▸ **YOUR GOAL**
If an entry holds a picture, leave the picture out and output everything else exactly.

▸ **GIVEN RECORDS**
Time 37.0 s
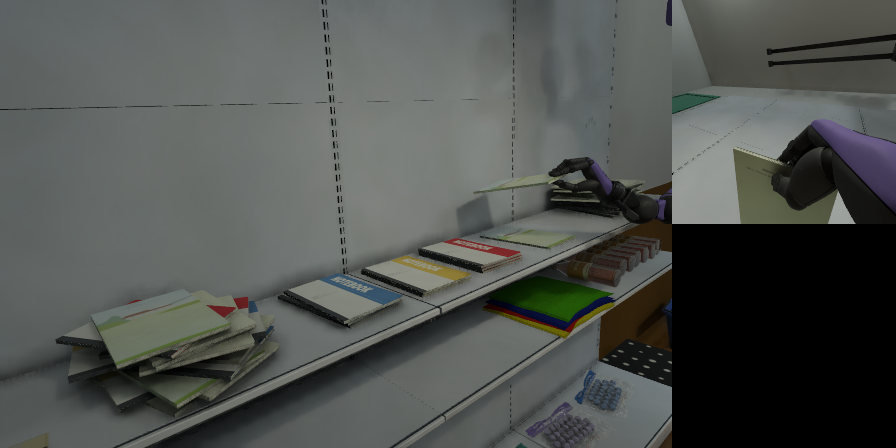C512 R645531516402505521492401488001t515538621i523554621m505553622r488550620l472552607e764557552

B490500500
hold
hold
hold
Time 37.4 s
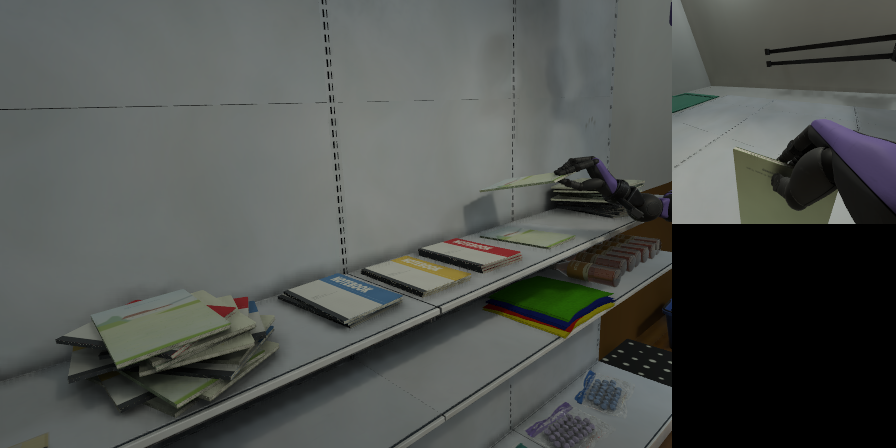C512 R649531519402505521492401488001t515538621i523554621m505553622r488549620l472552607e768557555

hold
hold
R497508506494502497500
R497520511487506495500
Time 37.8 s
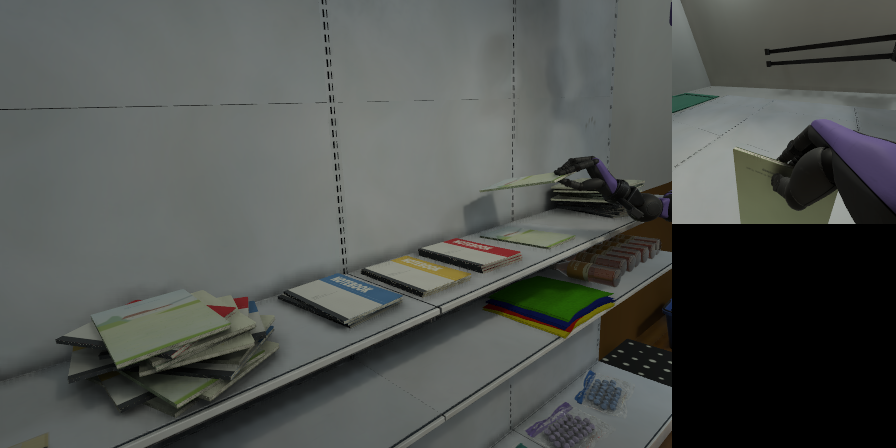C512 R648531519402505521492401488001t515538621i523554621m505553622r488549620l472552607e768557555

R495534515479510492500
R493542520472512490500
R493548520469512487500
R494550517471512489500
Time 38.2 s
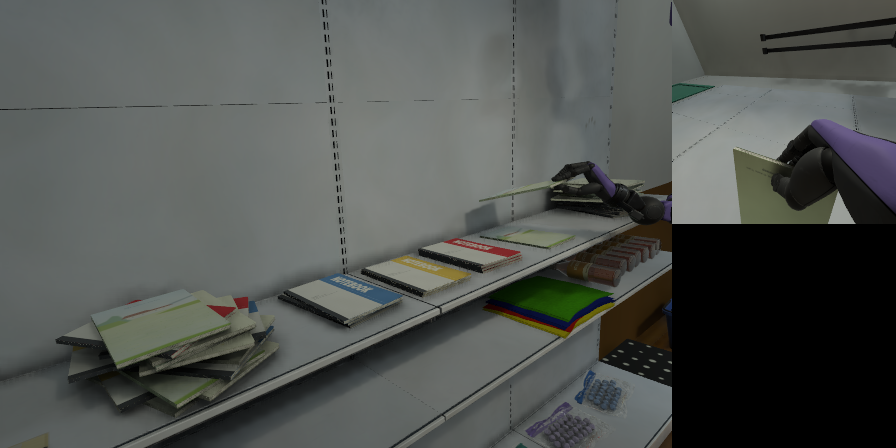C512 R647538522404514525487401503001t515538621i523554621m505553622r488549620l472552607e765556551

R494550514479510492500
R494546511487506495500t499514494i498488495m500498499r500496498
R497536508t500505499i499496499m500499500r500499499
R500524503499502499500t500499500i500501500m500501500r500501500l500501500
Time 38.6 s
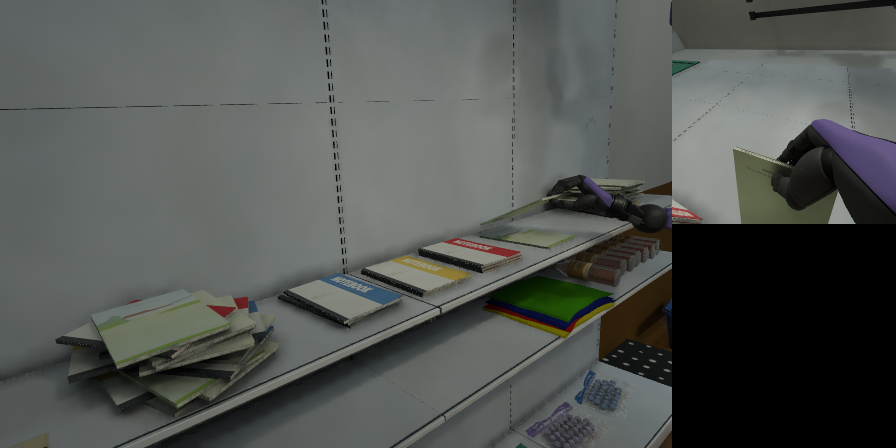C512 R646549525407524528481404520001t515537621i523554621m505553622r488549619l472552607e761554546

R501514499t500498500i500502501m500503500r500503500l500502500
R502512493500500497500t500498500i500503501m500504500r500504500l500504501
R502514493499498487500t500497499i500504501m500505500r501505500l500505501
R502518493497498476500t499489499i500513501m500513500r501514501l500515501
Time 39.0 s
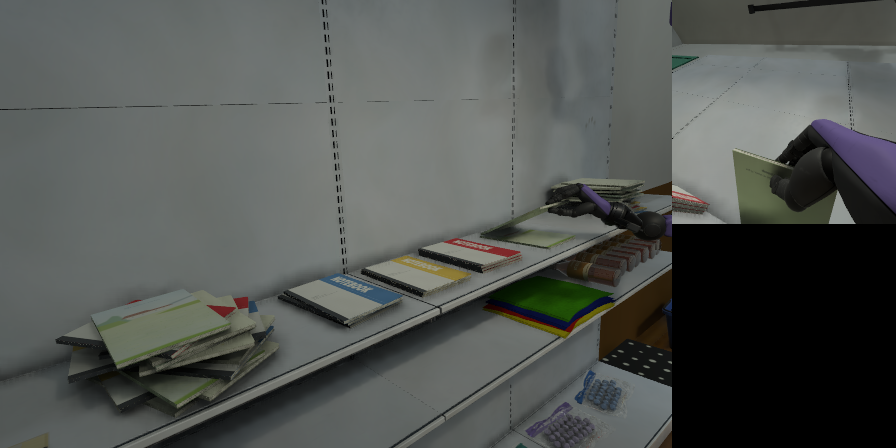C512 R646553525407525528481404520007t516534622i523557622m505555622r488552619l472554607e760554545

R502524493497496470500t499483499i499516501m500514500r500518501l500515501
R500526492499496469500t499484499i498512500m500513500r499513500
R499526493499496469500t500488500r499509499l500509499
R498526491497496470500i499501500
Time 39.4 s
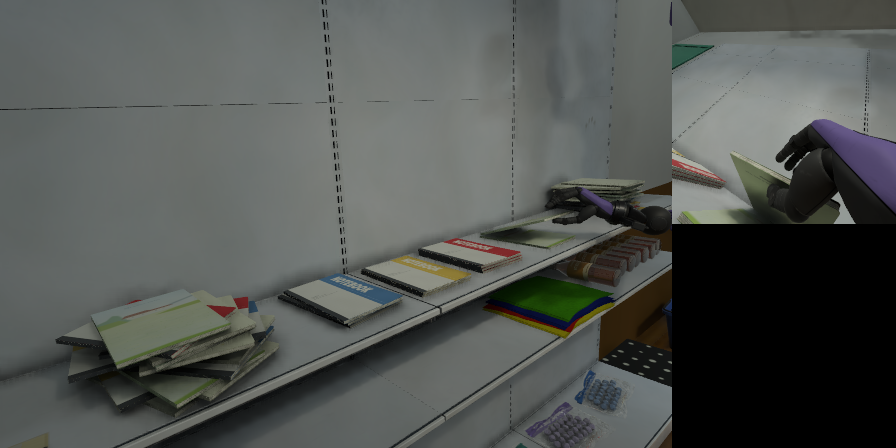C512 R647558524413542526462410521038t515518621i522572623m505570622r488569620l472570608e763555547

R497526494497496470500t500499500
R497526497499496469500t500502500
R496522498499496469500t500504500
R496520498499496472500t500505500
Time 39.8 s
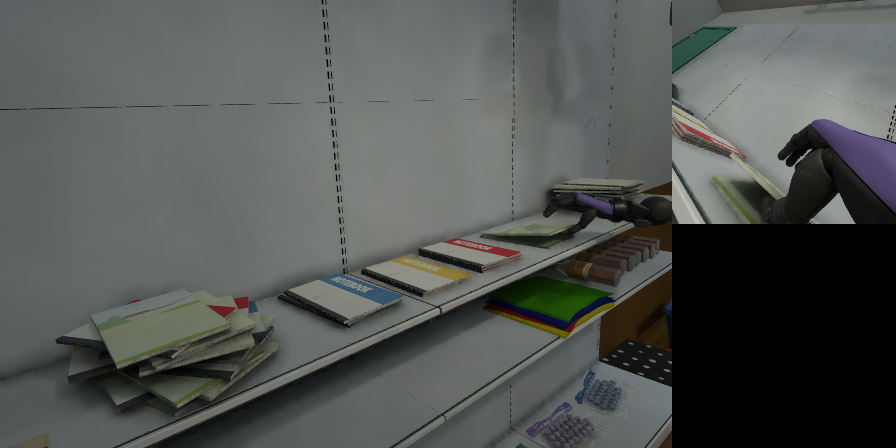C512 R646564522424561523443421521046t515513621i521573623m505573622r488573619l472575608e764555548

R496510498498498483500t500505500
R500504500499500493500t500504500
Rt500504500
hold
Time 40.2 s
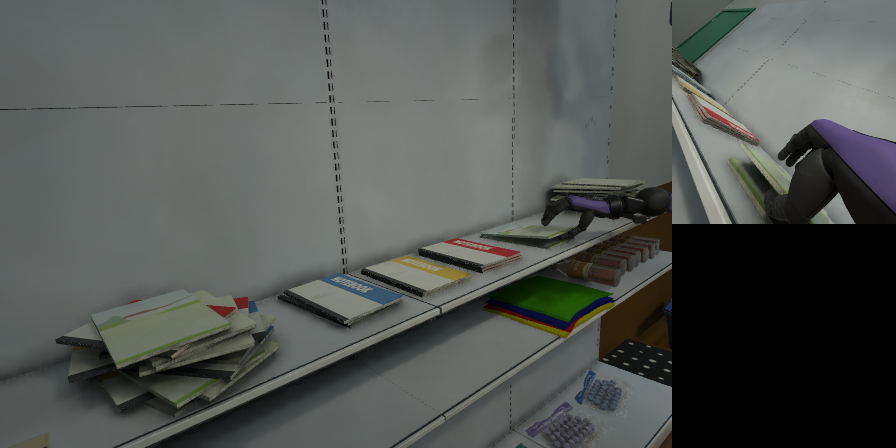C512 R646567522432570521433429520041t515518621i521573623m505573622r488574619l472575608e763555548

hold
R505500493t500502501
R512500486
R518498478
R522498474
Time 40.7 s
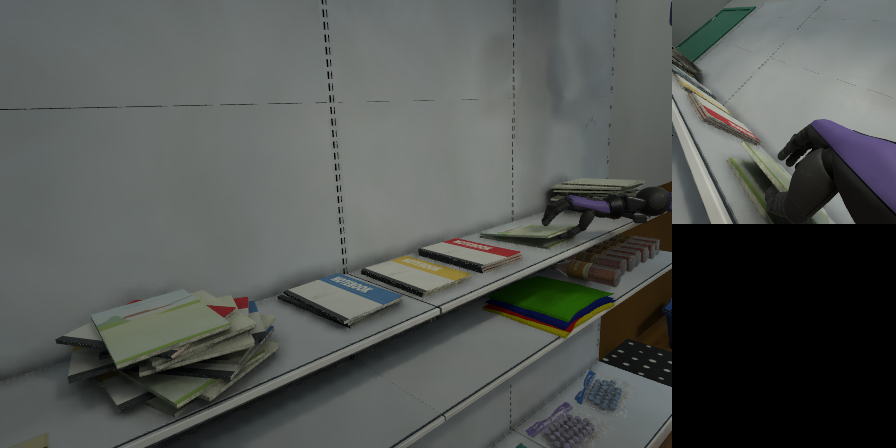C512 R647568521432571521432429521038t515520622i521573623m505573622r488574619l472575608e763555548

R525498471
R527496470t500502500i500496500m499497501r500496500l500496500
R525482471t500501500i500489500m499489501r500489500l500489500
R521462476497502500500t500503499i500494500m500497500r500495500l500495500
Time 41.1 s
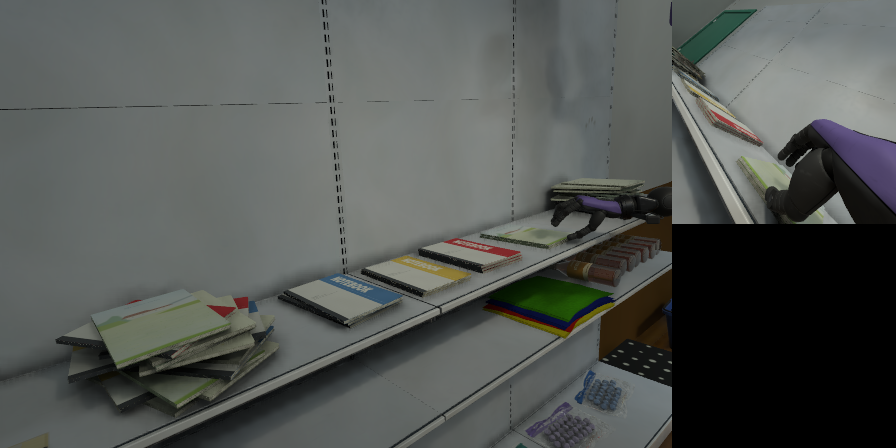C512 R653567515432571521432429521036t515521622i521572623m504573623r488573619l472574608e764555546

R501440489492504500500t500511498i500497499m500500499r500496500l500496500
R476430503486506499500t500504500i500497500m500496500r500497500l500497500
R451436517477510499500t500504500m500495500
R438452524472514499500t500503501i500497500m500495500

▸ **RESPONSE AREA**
Time 37.0 s
C512 R645531516402505521492401488001t515538621i523554621m505553622r488550620l472552607e764557552

B490500500
hold
hold
hold
Time 37.4 s
C512 R649531519402505521492401488001t515538621i523554621m505553622r488549620l472552607e768557555

hold
hold
R497508506494502497500
R497520511487506495500
Time 37.8 s
C512 R648531519402505521492401488001t515538621i523554621m505553622r488549620l472552607e768557555

R495534515479510492500
R493542520472512490500
R493548520469512487500
R494550517471512489500
Time 38.2 s
C512 R647538522404514525487401503001t515538621i523554621m505553622r488549620l472552607e765556551

R494550514479510492500
R494546511487506495500t499514494i498488495m500498499r500496498
R497536508t500505499i499496499m500499500r500499499
R500524503499502499500t500499500i500501500m500501500r500501500l500501500
Time 38.6 s
C512 R646549525407524528481404520001t515537621i523554621m505553622r488549619l472552607e761554546

R501514499t500498500i500502501m500503500r500503500l500502500
R502512493500500497500t500498500i500503501m500504500r500504500l500504501
R502514493499498487500t500497499i500504501m500505500r501505500l500505501
R502518493497498476500t499489499i500513501m500513500r501514501l500515501
Time 39.0 s
C512 R646553525407525528481404520007t516534622i523557622m505555622r488552619l472554607e760554545

R502524493497496470500t499483499i499516501m500514500r500518501l500515501
R500526492499496469500t499484499i498512500m500513500r499513500
R499526493499496469500t500488500r499509499l500509499
R498526491497496470500i499501500
Time 39.4 s
C512 R647558524413542526462410521038t515518621i522572623m505570622r488569620l472570608e763555547

R497526494497496470500t500499500
R497526497499496469500t500502500
R496522498499496469500t500504500
R496520498499496472500t500505500
Time 39.8 s
C512 R646564522424561523443421521046t515513621i521573623m505573622r488573619l472575608e764555548

R496510498498498483500t500505500
R500504500499500493500t500504500
Rt500504500
hold
Time 40.2 s
C512 R646567522432570521433429520041t515518621i521573623m505573622r488574619l472575608e763555548

hold
R505500493t500502501
R512500486
R518498478
R522498474
Time 40.7 s
C512 R647568521432571521432429521038t515520622i521573623m505573622r488574619l472575608e763555548

R525498471
R527496470t500502500i500496500m499497501r500496500l500496500
R525482471t500501500i500489500m499489501r500489500l500489500
R521462476497502500500t500503499i500494500m500497500r500495500l500495500
Time 41.1 s
C512 R653567515432571521432429521036t515521622i521572623m504573623r488573619l472574608e764555546

R501440489492504500500t500511498i500497499m500500499r500496500l500496500
R476430503486506499500t500504500i500497500m500496500r500497500l500497500
R451436517477510499500t500504500m500495500
R438452524472514499500t500503501i500497500m500495500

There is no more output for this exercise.